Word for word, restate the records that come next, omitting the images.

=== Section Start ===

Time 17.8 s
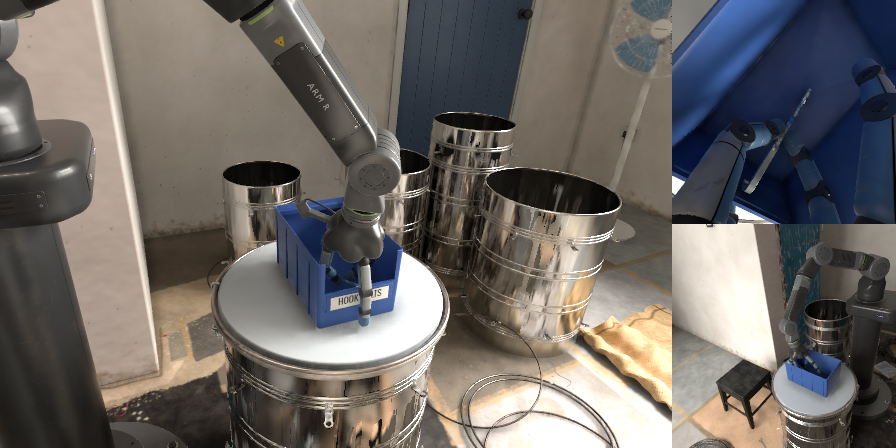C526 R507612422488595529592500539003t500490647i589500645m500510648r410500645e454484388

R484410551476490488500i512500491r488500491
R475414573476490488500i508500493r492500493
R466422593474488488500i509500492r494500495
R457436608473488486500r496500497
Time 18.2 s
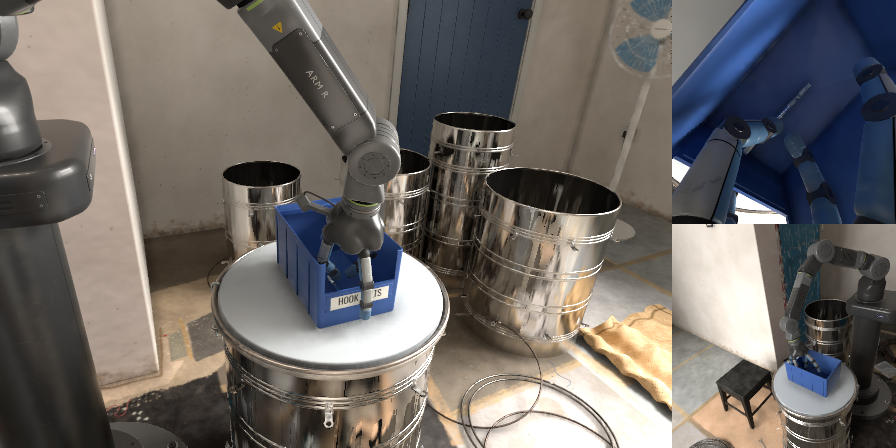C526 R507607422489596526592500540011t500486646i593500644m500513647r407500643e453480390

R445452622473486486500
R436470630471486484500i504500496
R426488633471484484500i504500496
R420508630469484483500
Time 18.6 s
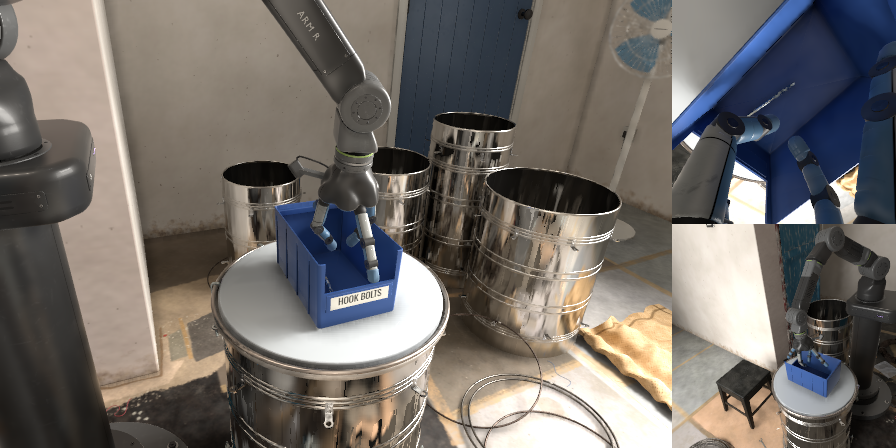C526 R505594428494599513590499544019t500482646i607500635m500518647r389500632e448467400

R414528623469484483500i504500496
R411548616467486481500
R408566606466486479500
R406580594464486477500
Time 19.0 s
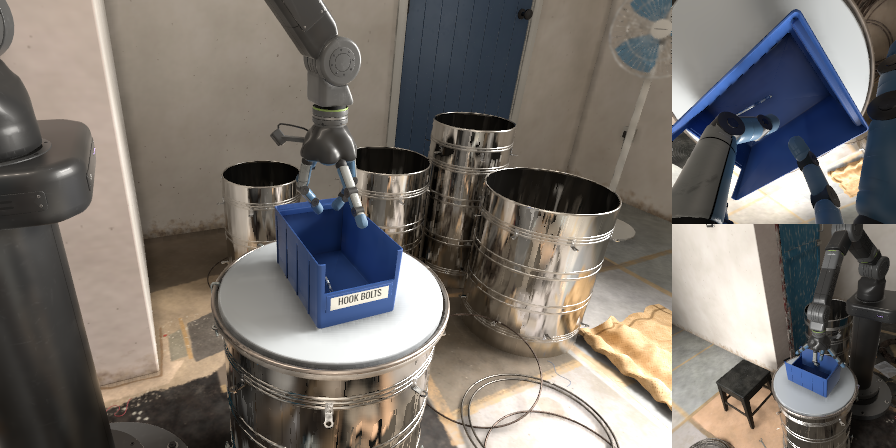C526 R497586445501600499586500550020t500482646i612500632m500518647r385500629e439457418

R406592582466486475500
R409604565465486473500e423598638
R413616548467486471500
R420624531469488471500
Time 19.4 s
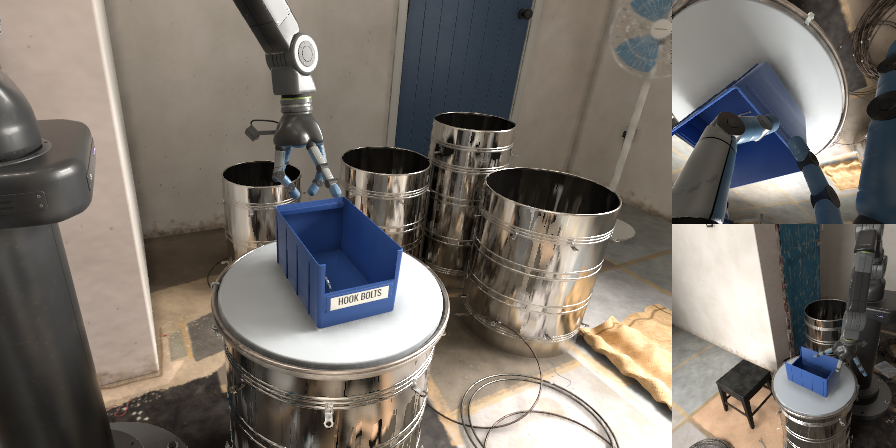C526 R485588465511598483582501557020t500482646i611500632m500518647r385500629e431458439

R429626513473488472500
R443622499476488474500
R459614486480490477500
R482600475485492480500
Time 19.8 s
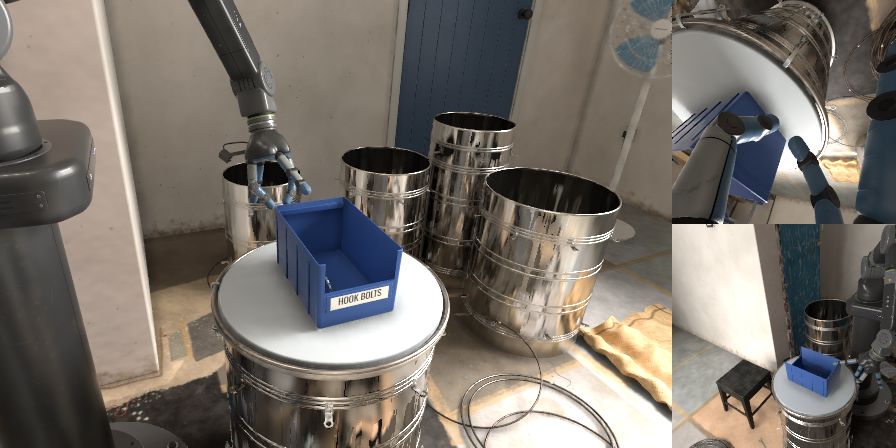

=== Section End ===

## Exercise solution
Time 17.8 s
C526 R507612422488595529592500539003t500490647i589500645m500510648r410500645e454484388

R484410551476490488500i512500491r488500491
R475414573476490488500i508500493r492500493
R466422593474488488500i509500492r494500495
R457436608473488486500r496500497
Time 18.2 s
C526 R507607422489596526592500540011t500486646i593500644m500513647r407500643e453480390

R445452622473486486500
R436470630471486484500i504500496
R426488633471484484500i504500496
R420508630469484483500
Time 18.6 s
C526 R505594428494599513590499544019t500482646i607500635m500518647r389500632e448467400

R414528623469484483500i504500496
R411548616467486481500
R408566606466486479500
R406580594464486477500
Time 19.0 s
C526 R497586445501600499586500550020t500482646i612500632m500518647r385500629e439457418

R406592582466486475500
R409604565465486473500e423598638
R413616548467486471500
R420624531469488471500
Time 19.4 s
C526 R485588465511598483582501557020t500482646i611500632m500518647r385500629e431458439

R429626513473488472500
R443622499476488474500
R459614486480490477500
R482600475485492480500
Time 19.8 s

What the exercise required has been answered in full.